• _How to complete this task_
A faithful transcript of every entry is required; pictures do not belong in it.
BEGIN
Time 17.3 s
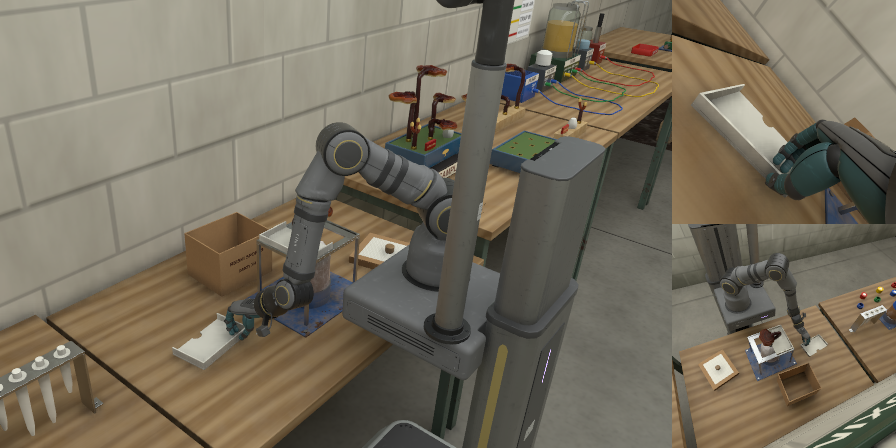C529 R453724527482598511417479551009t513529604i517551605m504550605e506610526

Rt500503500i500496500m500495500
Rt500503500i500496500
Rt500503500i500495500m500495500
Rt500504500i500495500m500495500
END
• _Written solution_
Time 17.3 s
C529 R453724527482598511417479551009t513529604i517551605m504550605e506610526

Rt500503500i500496500m500495500
Rt500503500i500496500
Rt500503500i500495500m500495500
Rt500504500i500495500m500495500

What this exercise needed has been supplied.